07 May 2009

Being Mindful

Earlier this week I was forced to be home and off my feet for two days, while dealing with an infection in my foot (the one upon which I had surgery in February...a long and painful story). My wife checked out some movies for me so that I would keep the promise to my doctor and stay put. One of them was "Peaceful Warrior," a movie based on the book by the same name. The author, Dan Millman, is also one of the central figures in both book and movie.

At the heart of the movie is the message that the full meaning of life begins to come alive when one realizes that "there is never nothing happening..." and that "taking out the trash" is the process of emptying the mind of the clutter one believes is so essential to taking care of the business of life. Most of our response to life is a morass of emotional responses that carry very little real data and even less true meaning. It is a movie both worth seeing and pondering.

Much of my own life has been somewhat like that of Dan Millman's. I was never a star athlete, but I was very active in Scouting as well as any outdoor activity I could generate (and here I could be very creative). I have always loved nature and learning about how the "stuff of life" works. I could be found deep in the woods...off beaten paths...watching insects, reptiles and other creatures doing what they do best in the wild. It was much better than a zoo!

Somewhere along the line, I lost that deep awareness of my surroundings and intense focus on what was happening literally under my feet. I retained a strong sense of history and a strange sense of presence about things unseen. It is what the Lakota call "touching the Mystery." Even in the discipline of theology, this can be lost; and I came dangerously close to losing this gift.

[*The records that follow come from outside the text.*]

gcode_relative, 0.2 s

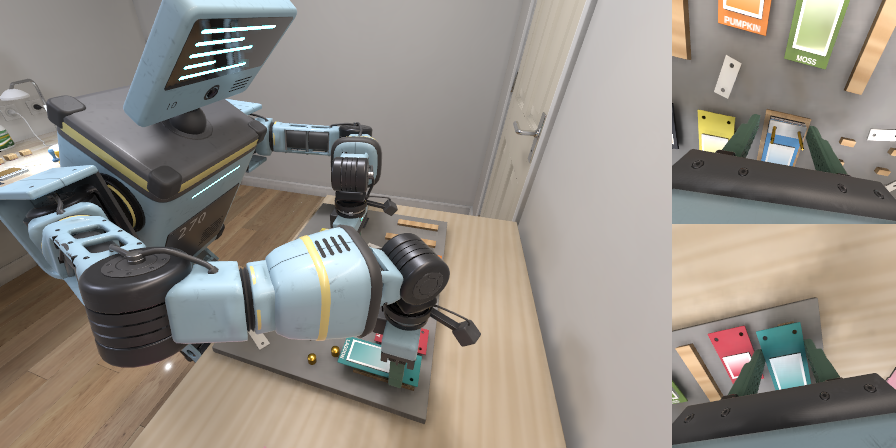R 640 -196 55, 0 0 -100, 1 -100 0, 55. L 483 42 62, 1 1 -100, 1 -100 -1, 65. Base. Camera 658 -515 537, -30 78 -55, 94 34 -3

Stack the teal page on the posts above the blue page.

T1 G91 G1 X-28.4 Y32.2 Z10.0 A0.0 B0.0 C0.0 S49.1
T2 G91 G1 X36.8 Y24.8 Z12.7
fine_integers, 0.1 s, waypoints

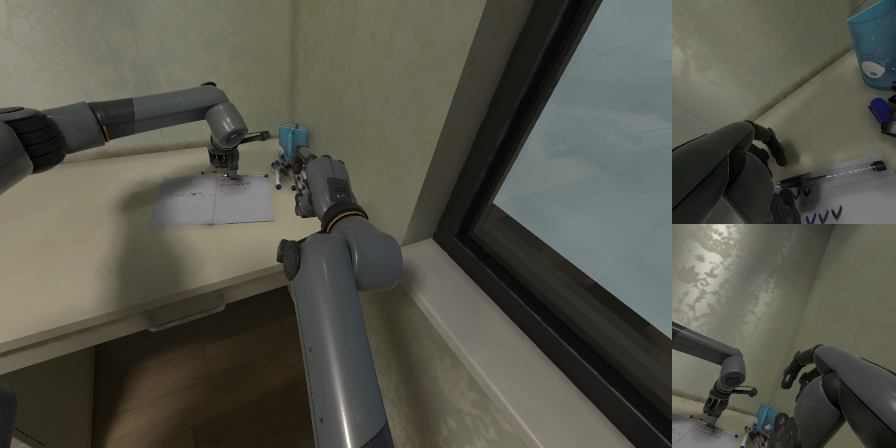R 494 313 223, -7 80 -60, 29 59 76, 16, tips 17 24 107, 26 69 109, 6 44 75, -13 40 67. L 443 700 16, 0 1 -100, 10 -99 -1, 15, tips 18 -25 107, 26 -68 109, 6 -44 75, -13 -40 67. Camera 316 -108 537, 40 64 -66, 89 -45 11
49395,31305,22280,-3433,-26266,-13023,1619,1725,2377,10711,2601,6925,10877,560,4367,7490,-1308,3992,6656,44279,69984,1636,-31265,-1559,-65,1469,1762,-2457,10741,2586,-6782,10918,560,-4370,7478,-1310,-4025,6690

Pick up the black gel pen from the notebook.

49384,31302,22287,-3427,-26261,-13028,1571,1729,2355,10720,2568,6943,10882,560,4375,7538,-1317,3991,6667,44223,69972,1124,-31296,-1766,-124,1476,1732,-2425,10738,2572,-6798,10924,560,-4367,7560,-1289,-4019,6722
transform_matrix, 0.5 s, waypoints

Priesthood has a sacramental reality that shifts the fundamental character of the person ordained. it carries with it the outward responsibility to maintain a discipline of mindfulness regarding the presence of the Kingdom of God that literally surrounds our every moment. This is where it gets dicey. Most folks -- even in well-meaning faith communities -- regard the breaking in of the Kingdom as an invasion of personal space and a meddling with things over which they wish to maintain strict, personal control. In our culture especially, we are fearful of change and easily set off by critical events that call for measured response (check out the reaction to the H1N1 virus). Modern journalism is little help in creating a calm, measured environment. Society is most often like a washing machine in constant spin cycle.

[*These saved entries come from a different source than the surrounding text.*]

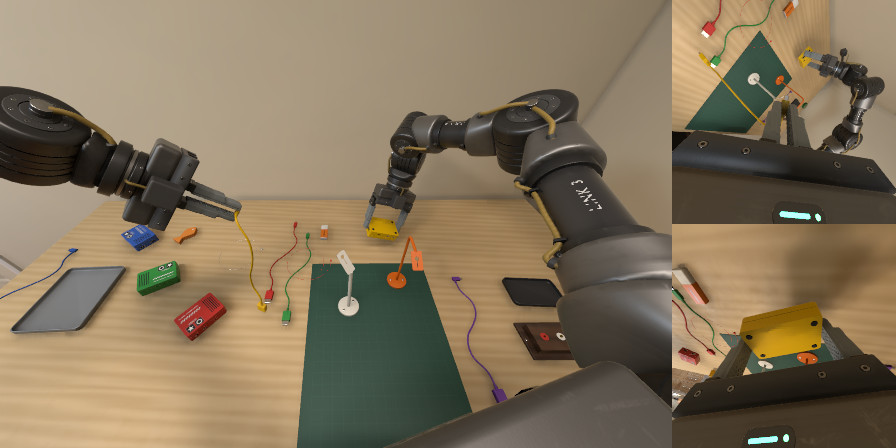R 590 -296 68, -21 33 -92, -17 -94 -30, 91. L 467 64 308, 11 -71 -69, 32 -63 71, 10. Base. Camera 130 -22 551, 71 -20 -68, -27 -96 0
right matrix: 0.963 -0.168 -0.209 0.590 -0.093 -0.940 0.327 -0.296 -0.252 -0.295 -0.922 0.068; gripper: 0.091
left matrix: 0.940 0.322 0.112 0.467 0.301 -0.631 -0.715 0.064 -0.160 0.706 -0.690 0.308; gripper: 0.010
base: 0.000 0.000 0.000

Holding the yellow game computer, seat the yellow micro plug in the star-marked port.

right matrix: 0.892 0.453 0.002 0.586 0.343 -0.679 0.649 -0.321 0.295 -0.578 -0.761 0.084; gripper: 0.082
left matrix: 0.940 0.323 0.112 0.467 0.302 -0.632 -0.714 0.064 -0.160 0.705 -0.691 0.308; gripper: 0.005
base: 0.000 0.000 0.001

Churches in general...and Episcopal Parishes in particular...focus well on the business of being a community but are easily threatened when we begin talking about the power of Mystery and the affect of the Holy upon our individual and common lives. For that reason, I have often opined that a parish priest could better lead a parish with an MBA rather than an MDiv or MTh. This isn't a rant, just an observation based upon nearly thirty-one years of parish ministry. I have long ago learned how to circumvent the attempts to keep clergy tied into business and away from prayer; but I have to admit, folks are getting craftier at keeping us "tied down" to the rigors of the kind of parish life measured by the statistics of secular business practices. If there is a "post-Christian" era (and I don't think there is really), it has been promulgated by the Christian community itself.

I came to realize, in my early twenties, that my way of being was just a tad different than many others. Simple prayer, structured prayer or the external elements of worship simply wouldn't work for me. It was what was happening below those events that drew me. Archbishop Michael Ramsey (100th Archbishop of Canterbury...retired in 1975) became my spiritual director in seminary, while he was in residence as our theologian. It was he who, on a walk one day, told me, "Fred, you are a natural contemplative....develop this gift and live faithfully in it." Though I have endeavored to do so, it has been the case that I have been tripped up by the temptation to simply "run the parish" (whichever one I was in) and "keep folks happy." Contemplative life is like exploring the woods. Once one opens both mind and eyes, there is never nothing happening. Countless things are always happening....right under foot! Once one opens one's right brain, becomes truly vulnerable and "empties the trash" of needless distractions (analytical data), truly remarkable things are experienced.

When I have allowed this kind of contemplative space, being a theologian begins to make perfect and practical sense. Holiness appears everywhere and in the most unexpected places. The ordinary becomes extraordinary. It becomes profoundly important to shut up, watch and listen.

That is what this blog will explore...being mindful...and, out of that mindfulness, seeing what we call "issues" in light of larger reality. Hopefully, we will see things less emotionally and more objectively. It's definitely worth the risk. It may be that, in the end, our true humanity will be learned through this experience: The "aha" of what it means to be created in the image of God.